Als Gesprächspartner für das Thema „Integration von Ausländern: Chancen – Risiken – Herausforderungen“ stand den sächsischen Abgeordneten mit Herrn Manuel Haas der Leiter der zuständige Abteilung der Gesundheits- und Fürsorgedirektion des Kantons Bern zur Verfügung. Er beschrieb anschaulich die Bemühungen des Kantons um die Integration der jährlich ca. 140 000 Zuwanderer nach dem Grundsatz von Fördern und Fordern. Gute Erfahrungen habe der Kanton dabei mit dem sogenannten „Berner Modell“ gemacht. Dabei erfolgt die Betreuung der Zuwanderer grundsätzlich durch die zuständige Gemeinde in Form einer Erstinformation. Bei Bedarf folgt darauf eine vertiefte Beratung durch eine zentrale „Ansprechstelle Integration“. Sollte auch dies nicht ausreichend sein, steht als verbindlichste Maßnahme zur Integration eine zwischen dem Einwanderer und der Migrationsbehörde des Kantons abgeschlossene Integrationsvereinbarung mit genau definierten Rechten und Pflichten parat.

Die Schweiz und die EU – derzeit ein kompliziertes Verhältnis

Die Gespräche der Abgeordneten zum Thema „Europäische Union“ waren von der momentan schwierigen Situation zwischen der EU und dem Nicht-EU-Mitglied Schweiz geprägt. Der Volksinitiative „Gegen Masseneinwanderung“ war es 2014 gelungen, einen Artikel zur „Steuerung der Zuwanderung“ in die Verfassung einzufügen.
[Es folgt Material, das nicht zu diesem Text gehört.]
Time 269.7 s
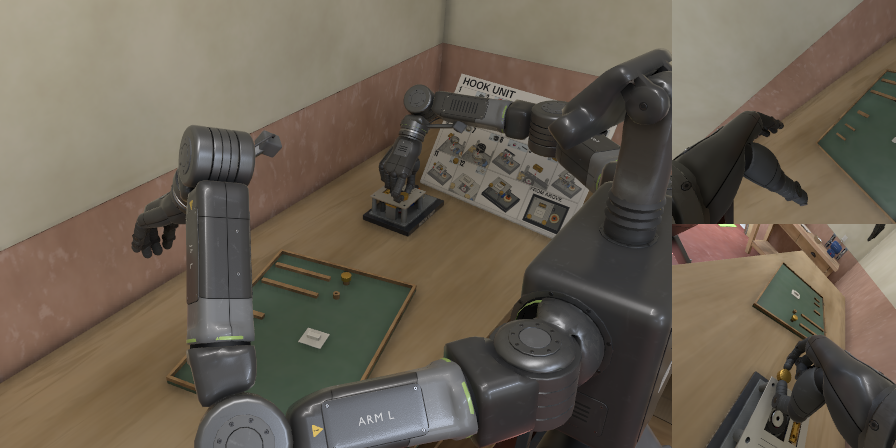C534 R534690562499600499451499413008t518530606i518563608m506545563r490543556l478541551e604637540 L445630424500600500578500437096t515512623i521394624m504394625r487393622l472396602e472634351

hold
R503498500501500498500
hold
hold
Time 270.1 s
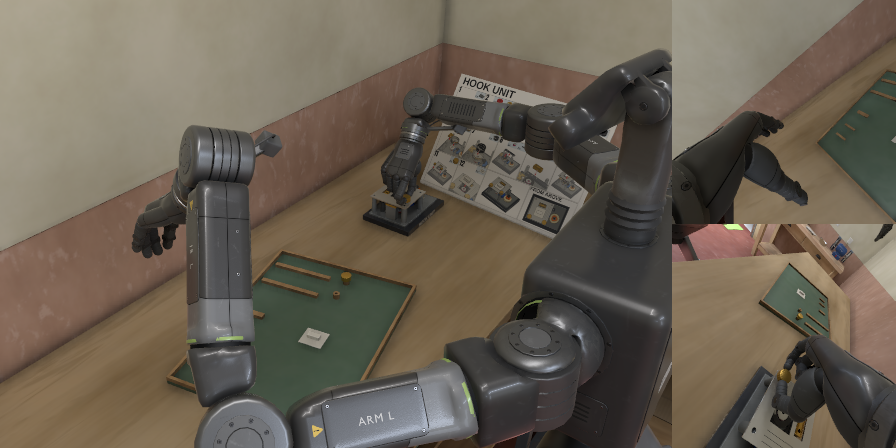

Dieser Passus ist jedoch nicht mit dem bilateralen Freizügigkeitsabkommen zwischen der Schweiz und der EU vereinbar. Da auch alle anderen bilateralen Verträge untrennbar mit diesem Abkommen verknüpft sind, würde eine Kündigung des Freizügigkeitsabkommens das Gesamtpaket der Beziehungen zwischen der EU mit der Schweiz zur Disposition stellen. Die derzeit dazu zwischen der EU und der Eidgenossenschaft laufenden Gespräche werden auch dadurch erschwert, dass die EU mit Blick auf die Austrittsverhandlungen mit Großbritannien keinen Präzedenzfall schaffen will.
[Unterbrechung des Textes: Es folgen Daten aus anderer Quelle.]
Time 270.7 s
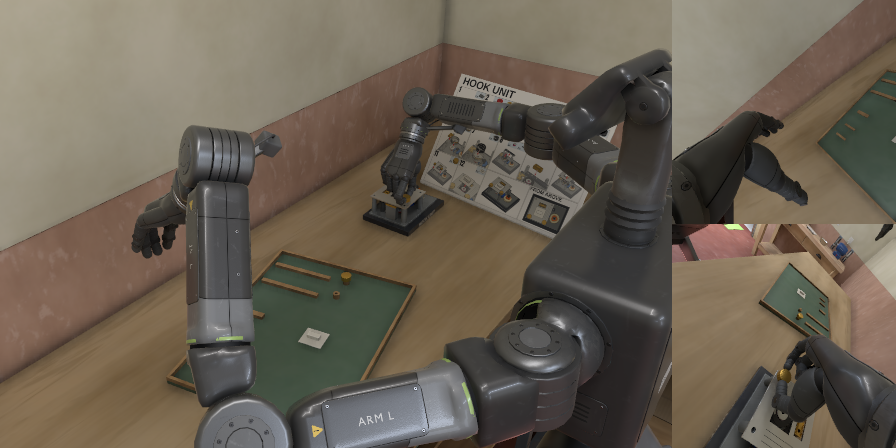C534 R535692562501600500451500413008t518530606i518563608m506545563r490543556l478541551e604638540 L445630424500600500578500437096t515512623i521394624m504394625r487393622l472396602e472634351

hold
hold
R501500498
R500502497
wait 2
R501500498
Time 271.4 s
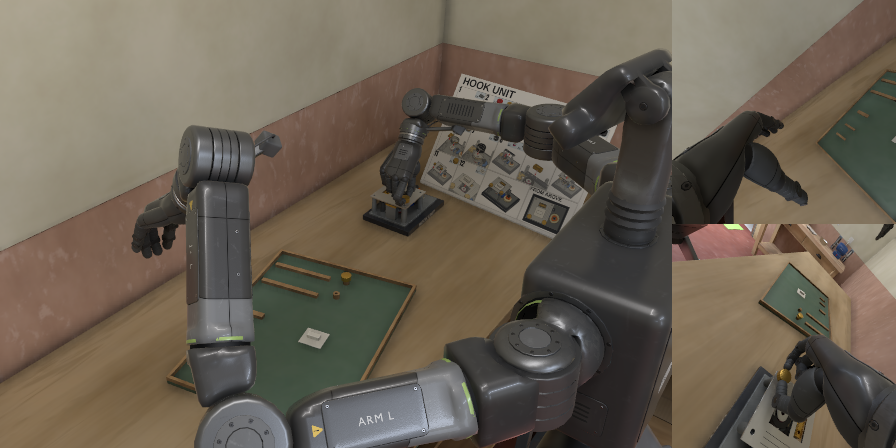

Neben den intensiven fachpolitischen Gesprächen zwischen den Abgeordneten des Grossen Rates des Kantons Bern und des Sächsischen Landtags standen auch Besuche der Firma Rychinger AG, einem weltweit führenden Hersteller von Verpackungsmaschinen, der Geigenbauschule in Brienz und ein Gedankenaustausch mit dem Geschäftsführer des größten Tourismusunternehmens des Kantons, der Jungfraubahn Holding AG, auf dem Programm.